Functional and transcriptional control of T cell development and differentiation. The mTOR pathway is a master regulator for T cell metabolism, differentiation and function, with prominent roles in cancer, autoimmunity, and vaccination for infectious diseases. While the downstream targets of mTOR have been extensively studied, its upstream regulators are under-studied and an answer to which may offer potential therapeutic targets for various pathologies. Interestingly, TCR signaling regulates both Gfi1 expression and mTOR activity, suggesting Gfi1 and mTOR might crosstalk with each other. We will examine whether Gfi1 serves as an upstream regulator of the mTOR signaling. How the Gfi1-mTOR interaction dictates T cell development and acquisition of effector functions will be assessed using genetic mouse models and mouse autoimmune disease and tumor models. We recently showed that Gfi1 is required for anti-tumor immunity (PNAS, 2013) and for T cell maturation (PNAS, 2017). This study will offer new insights into whether mTOR pathway is the downstream link.

Yang Yang, MD, PhD Dr. Yang’s research focuses on multiple myeloma and tumor microenvironment, including bone microenvironment and bone marrow immunity, myeloma-induced bone diseases, and translational research on multiple myeloma. These studies are documented in over 60 publications and book chapters.

Nabiha Yusuf, PhD Our laboratory is involved in evaluating the effect of environmental influences such as chemical carcinogens and ultraviolet radiation on the skin immune system. The focus of our research is on the role of innate immunity in the development of skin carcinogenesis. Toll-like receptors (TLRs), one component of innate immunity, are intricately associated with a number of dermatologic conditions. We have found that the innate immune system mediates through Toll like receptor-4 (TLR4) signaling to activate the cell mediated adaptive immune response against chemically induced tumors.
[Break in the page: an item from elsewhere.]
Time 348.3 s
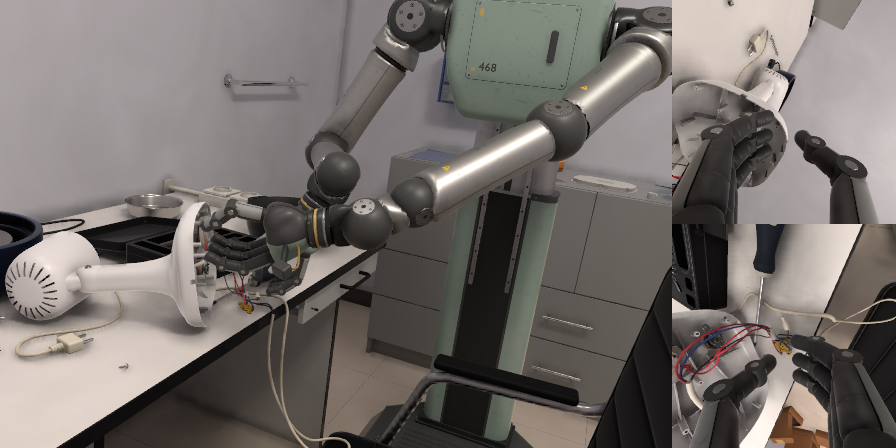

TLR4 signaling had a protective effect against 7,12-dimethylbenz(a)anthracene (DMBA) induced skin cancer in certain strains of mice which develop cell mediated immune response to this chemical carcinogen. We are currently in the process of evaluating the role of innate immune system in ultraviolet B (UVB) radiation induced skin cancer. The mechanisms by which UVB radiation influences cell-mediated immune responses have been the subject of extensive investigation.  However, there is little information on the role of innate immunity in this process. Our recent experiments suggest that certain components of innate immunity, especially TLR4, may play an important role in photoimmunosuppression. Currently, we are investigating whether the resistance of TLR4 gene knockout mice to UVB-induced immunosuppression has implications for photocarcinogenesis.  The ultimate goal of these studies will be to define the role of TLR4 in the development of immune suppression and tumor development that occurs following UV radiation.  This may allow us to identify genetic loci that are involved in these processes and to develop immunopreventive and immunotherapeutic approaches towards them.